The Near-Earth Asteroid Rendezvous (NEAR-Shoemaker) mission to Eros presents an unprecedented opportunity to gain fundamental new knowledge about the processes governing regolith formation and redistribution on small bodies. NEAR-Shoemaker’s high-resolution images of Eros (Veverka et al. 2000, 2001) make the asteroid a valuable and heretofore unparalleled laboratory for the detailed study of impact ejecta reaccretion and regolith redistribution and evolution on low-gravity (of order 10−3 g) objects.1

Ejecta blocks represent the coarsest fraction of Eros’ regolith and are important, readily visible, “tracer particles” for crater ejecta-blanket units that may be linked back to specific source craters, thus yielding valuable information on physical properties of Eros (e.g., regolith structure and target strength) and constraining various aspects of impact cratering in low-gravity environments (e.g., ejecta mass/speed distributions and amount of retained ejecta).

These blocks, launched from the surface of a small, rapidly rotating, and highly elongated and irregularly shaped body, are subjected to a complex dynamical process. Dynamical models (e.g., Geissler et al. 1996; Durda 2004, 2009; see also Richardson et al. 2007) of reaccretion of impact ejecta thus provide important and necessary tools for a detailed investigation of the distribution and morphology of blocks and finer regolith across Eros’ surface as revealed by the NEAR MSI instrument.

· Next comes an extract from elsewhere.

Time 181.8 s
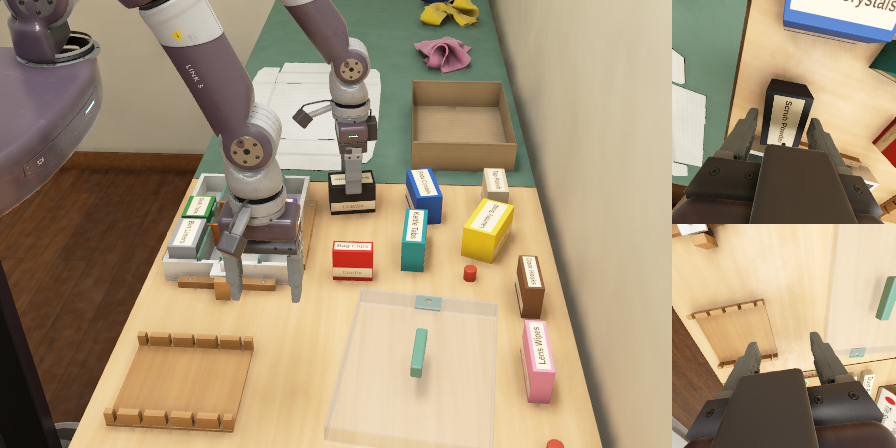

A few good examples of boulders with tracks (Fig. 1) can be found on Eros (Sullivan et al. 2002). None of these appear to be the result of simple downslope rolling, based on locally “flat” topography and/or the morphological similarity of track depressions to secondary craters, suggesting that the boulders were emplaced directly at the termination of their suborbital, impact-induced trajectories. There are also several examples of small, oblong crater-like depressions, which, although not displaying obvious terminal boulders, have morphologies and small sizes suggestive of an origin by oblique, secondary impact. Eros is bombarded by impactors from interplanetary space, at some 5 km s−1, resulting in so-called “primary” impacts. Ejecta from these impacts may escape or may reimpact in a “secondary” impact. On bodies with high gravity, these secondary impacts occur at speeds comparable (in terms of sound speed in the target, and hence crater-formation mechanics and crater morphologies) to primaries. With the low gravity on Eros, these secondary impacts occur at low speeds, resulting in features that more resemble depressions, pits, or gouges than a classical impact crater. If these features seen on Eros’ surface are indeed formed by nonhypervelocity secondary ejecta particle impacts in the low-gravity surface environment on Eros, then those impactors may (1) have skipped far enough downrange so that their association with the reimpact feature is not readily apparent, (2) be below the limit of image resolution, (3) be buried below the terminus of the oblong track, or (4) have been composed of a clod of ejecta too weak to survive reimpact onto Eros’ surface.

Figure 1.

 Oblong secondary craters and boulder tracks (lower arrows in each panel), and terminal boulders (upper arrows) observed on Eros (with detail insets in the lower right corners). Left: a boulder track with a large (approximately 40-m scale) terminal boulder and an oblong secondary crater (NEAR image 142603793). Middle: an oblong secondary crater, with an associated track and small (approximately 2-m scale) terminal boulder, in a ponded deposit (NEAR image 156087851). Right: a terminal boulder (approximately 25-m scale) and associated track (NEAR image 135412435).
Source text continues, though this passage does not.